Pauline Maata Nkumu wa Bowango Anganda Diono (born 25 August 1942) is a Congolese stateswoman and businesswoman. She served in various ministerial positions in the government of Zaire (now the Democratic Republic of the Congo) between 1971 and 1976, holding key roles in education, social affairs, telecommunications, labour, culture, and commerce. After leaving the government, she became a prominent business figure, benefiting from the government's Zairianisation policy.

She returned to government as a member of the National Assembly for the Makanza constituency of Equateur province, serving from 2011 to 2018. She has been actively involved in the Federation of Congolese Enterprises (FEC) and received the National Order of the Leopard for her contributions to public service.

== Early life and education ==
Pauline Maata Nkumu wa Bowango Anganda Diono was born on 25 August 1942 to a Libinza family in Léopoldville (present-day Kinshasa), Central Congo district, Léopoldville province. She completed her secondary education at the Sacred Heart of Mbanza Mboma High School before travelling to Belgium to enroll at the Institute of Higher Education in Social Communications in Tournai. She graduated in 1968 with a bachelor's degree in social communication, specialising in journalism.

== Career ==
Upon returning to Léopoldville, by then renamed Kinshasa, Nkumu began her political career on 5 March 1969, as deputy director of the cabinet of Sophie Kanza, the minister of social affairs. She served in this position until 15 November 1969. She subsequently served as deputy director and later cabinet director under Jean-Jacques Kande, the minister of information, until Kande's resignation on 7 December 1969.

On 2 July 1971, Nkumu became the deputy minister of education, responsible for primary education. She later served as the minister of social affairs until 17 October 1973, and was then appointed state commissioner (minister) of posts, telephone, and telecommunications. From 7 March 1974 to 6 January 1975, she served as the state commissioner of labour and social affairs, followed by a tenure as state commissioner of culture and arts from 6 January to 2 May 1975. She then held the position of state commissioner of commerce until 4 February 1976. In total, she had served in the Congolese executive council for five years and five months.
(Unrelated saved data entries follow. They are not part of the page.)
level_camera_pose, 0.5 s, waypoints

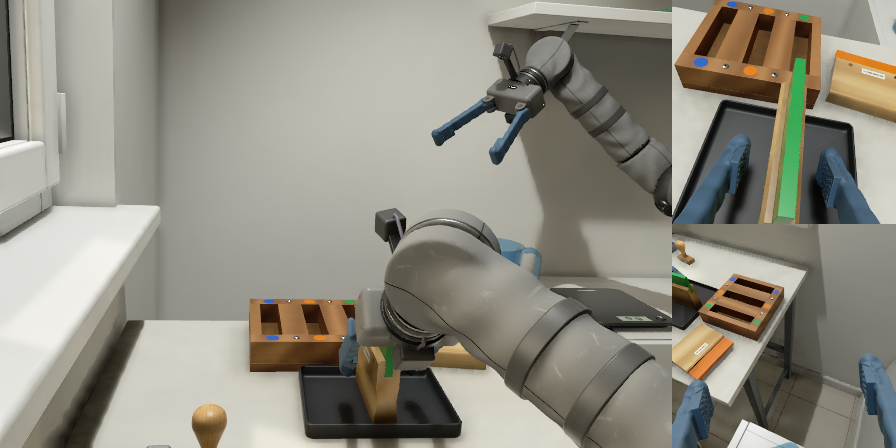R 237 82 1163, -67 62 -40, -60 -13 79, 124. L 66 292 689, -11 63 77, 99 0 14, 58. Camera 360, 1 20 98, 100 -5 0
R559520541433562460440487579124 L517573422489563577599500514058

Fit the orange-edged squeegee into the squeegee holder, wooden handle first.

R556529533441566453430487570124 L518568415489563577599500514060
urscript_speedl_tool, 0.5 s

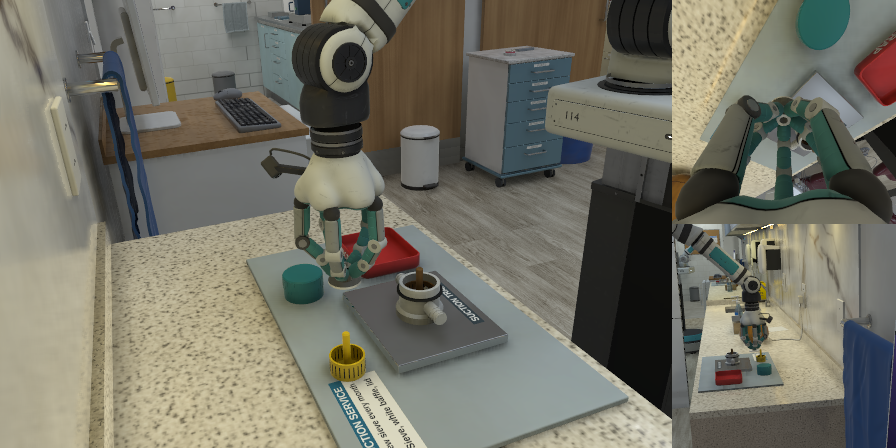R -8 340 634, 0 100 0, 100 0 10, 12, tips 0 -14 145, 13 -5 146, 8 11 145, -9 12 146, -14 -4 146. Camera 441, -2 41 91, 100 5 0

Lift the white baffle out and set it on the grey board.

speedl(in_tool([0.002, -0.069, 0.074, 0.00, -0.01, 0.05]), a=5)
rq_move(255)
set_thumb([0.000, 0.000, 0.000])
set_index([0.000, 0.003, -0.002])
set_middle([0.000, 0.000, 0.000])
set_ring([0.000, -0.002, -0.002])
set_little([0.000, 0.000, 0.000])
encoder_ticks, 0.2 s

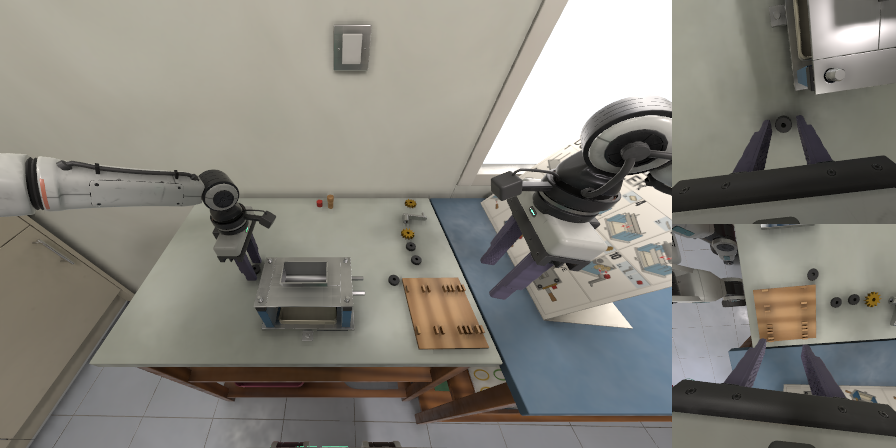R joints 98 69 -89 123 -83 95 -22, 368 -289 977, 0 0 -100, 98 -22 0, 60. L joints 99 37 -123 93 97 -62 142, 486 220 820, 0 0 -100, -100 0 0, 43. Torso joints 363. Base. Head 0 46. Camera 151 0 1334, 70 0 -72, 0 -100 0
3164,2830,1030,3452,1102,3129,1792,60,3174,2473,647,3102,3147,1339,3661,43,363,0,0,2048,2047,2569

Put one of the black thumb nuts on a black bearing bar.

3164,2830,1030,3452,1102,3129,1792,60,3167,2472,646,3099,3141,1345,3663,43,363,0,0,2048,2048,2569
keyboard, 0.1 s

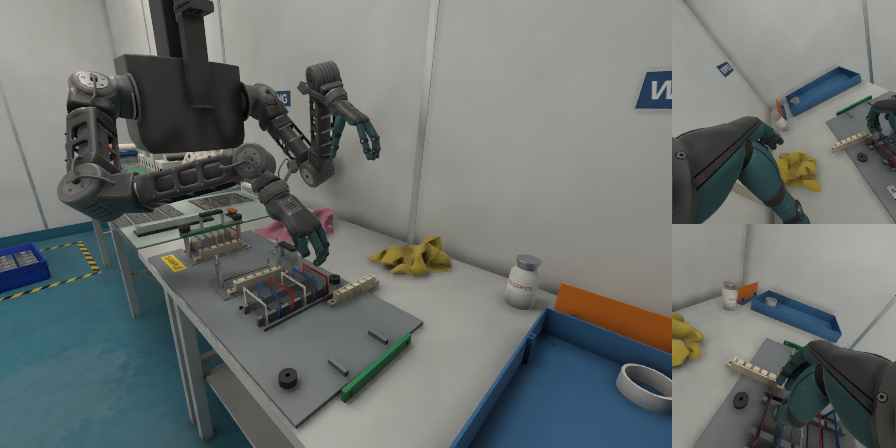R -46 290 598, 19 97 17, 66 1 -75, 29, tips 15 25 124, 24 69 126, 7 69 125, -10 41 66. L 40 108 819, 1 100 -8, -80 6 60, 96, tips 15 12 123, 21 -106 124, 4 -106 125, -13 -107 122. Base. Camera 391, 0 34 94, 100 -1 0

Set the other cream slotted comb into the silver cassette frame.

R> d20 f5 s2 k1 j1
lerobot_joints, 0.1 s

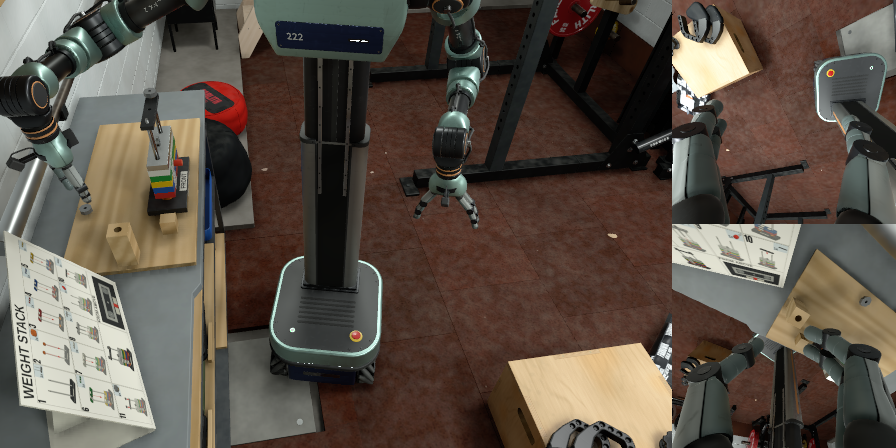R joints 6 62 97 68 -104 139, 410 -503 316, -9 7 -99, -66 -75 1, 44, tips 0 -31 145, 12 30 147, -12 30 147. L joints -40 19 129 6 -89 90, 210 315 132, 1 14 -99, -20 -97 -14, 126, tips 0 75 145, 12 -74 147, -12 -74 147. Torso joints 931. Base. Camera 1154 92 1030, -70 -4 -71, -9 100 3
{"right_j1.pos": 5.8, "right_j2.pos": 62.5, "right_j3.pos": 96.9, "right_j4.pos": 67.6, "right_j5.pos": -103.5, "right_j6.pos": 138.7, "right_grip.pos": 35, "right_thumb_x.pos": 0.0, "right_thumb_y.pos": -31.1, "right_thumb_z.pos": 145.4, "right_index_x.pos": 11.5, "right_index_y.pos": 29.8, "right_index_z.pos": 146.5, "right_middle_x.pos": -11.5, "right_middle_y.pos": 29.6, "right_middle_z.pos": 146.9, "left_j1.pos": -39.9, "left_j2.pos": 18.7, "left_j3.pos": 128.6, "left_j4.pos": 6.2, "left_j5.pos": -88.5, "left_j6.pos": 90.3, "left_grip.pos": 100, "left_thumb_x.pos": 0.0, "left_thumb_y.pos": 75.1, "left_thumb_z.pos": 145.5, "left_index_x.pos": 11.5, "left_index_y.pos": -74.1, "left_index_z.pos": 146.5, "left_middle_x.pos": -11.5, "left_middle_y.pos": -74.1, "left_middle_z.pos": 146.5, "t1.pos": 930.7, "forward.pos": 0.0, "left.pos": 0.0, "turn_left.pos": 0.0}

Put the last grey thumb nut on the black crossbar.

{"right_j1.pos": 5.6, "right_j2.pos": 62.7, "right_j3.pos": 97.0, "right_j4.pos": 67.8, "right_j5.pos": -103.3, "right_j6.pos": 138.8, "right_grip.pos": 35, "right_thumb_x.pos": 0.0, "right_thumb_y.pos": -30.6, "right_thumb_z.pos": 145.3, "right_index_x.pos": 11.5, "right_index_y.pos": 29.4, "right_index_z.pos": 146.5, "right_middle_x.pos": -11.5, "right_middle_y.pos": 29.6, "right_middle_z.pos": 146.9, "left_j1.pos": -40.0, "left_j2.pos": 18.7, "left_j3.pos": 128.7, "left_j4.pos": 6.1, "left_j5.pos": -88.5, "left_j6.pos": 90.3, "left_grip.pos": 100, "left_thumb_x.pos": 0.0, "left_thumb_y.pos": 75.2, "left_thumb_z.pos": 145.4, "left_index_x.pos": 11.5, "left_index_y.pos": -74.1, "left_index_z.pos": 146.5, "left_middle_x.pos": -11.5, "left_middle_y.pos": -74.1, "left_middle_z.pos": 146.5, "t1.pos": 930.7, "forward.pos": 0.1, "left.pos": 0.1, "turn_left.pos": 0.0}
Following her departure from government, Nkumu began business ventures, benefiting from the government's Zairianisation policy. She acquired various assets, including plantations, cattle ranches, poultry and pig farms, ships, vehicles, and agricultural processing facilities.

On 2 September 1980, she became a member of the central committee of the Popular Movement of the Revolution (MPR), the ruling party at the time. She was subsequently elected to the economic and financial commission. Between March 1981 and March 1983, she served as the second secretary rapporteur of the central committee office while concurrently holding the position of state commissioner of posts, telephone, and telecommunications from 9 October 1981 to 18 March 1983. During her tenure, the government's stake in Masina Wireless was sold, leading to disputes over land distribution. She later returned to her previous role as state commissioner of social affairs from 18 March to 1 November 1983. She remained an MPR central committee member after her departure from government, until 24 April 1985.
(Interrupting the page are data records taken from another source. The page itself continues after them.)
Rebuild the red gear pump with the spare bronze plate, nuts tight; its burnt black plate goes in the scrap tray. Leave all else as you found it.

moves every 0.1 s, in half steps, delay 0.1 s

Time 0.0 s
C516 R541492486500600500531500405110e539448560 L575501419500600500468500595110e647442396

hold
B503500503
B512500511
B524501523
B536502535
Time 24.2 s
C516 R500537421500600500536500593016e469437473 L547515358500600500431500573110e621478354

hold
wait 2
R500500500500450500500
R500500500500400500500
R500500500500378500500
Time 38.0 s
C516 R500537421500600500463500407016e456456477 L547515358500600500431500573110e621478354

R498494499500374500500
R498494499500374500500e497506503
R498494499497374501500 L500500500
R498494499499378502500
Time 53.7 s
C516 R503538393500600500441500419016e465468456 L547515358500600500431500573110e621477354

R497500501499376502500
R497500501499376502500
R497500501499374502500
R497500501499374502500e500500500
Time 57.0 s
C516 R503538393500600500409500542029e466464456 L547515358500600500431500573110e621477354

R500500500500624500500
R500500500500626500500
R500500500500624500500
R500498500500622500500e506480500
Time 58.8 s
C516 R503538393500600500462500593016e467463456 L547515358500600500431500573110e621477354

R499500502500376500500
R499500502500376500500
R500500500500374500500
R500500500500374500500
Nkumu remained absent from politics from 1990 to 2010, focusing on her business endeavours. Despite facing financial difficulties, she retained her real estate assets. She remained a member of the National Association of Zairean Enterprises (ANEZA) and later the Federation of Congolese Enterprises (FEC), eventually serving as vice chair of an FEC committee.

In the 2011 general election, she was elected to the National Assembly as a representative of the Makanza constituency of Equateur province. In the National Assembly, she served as first vice-chair of the parliamentary group Democratic Republican Alliance and as a member of the Commission of Sages. She did not run for re-election in the 2018 general election.

== Honours ==
- National Order of the Leopard (Commander, promoted from Officer)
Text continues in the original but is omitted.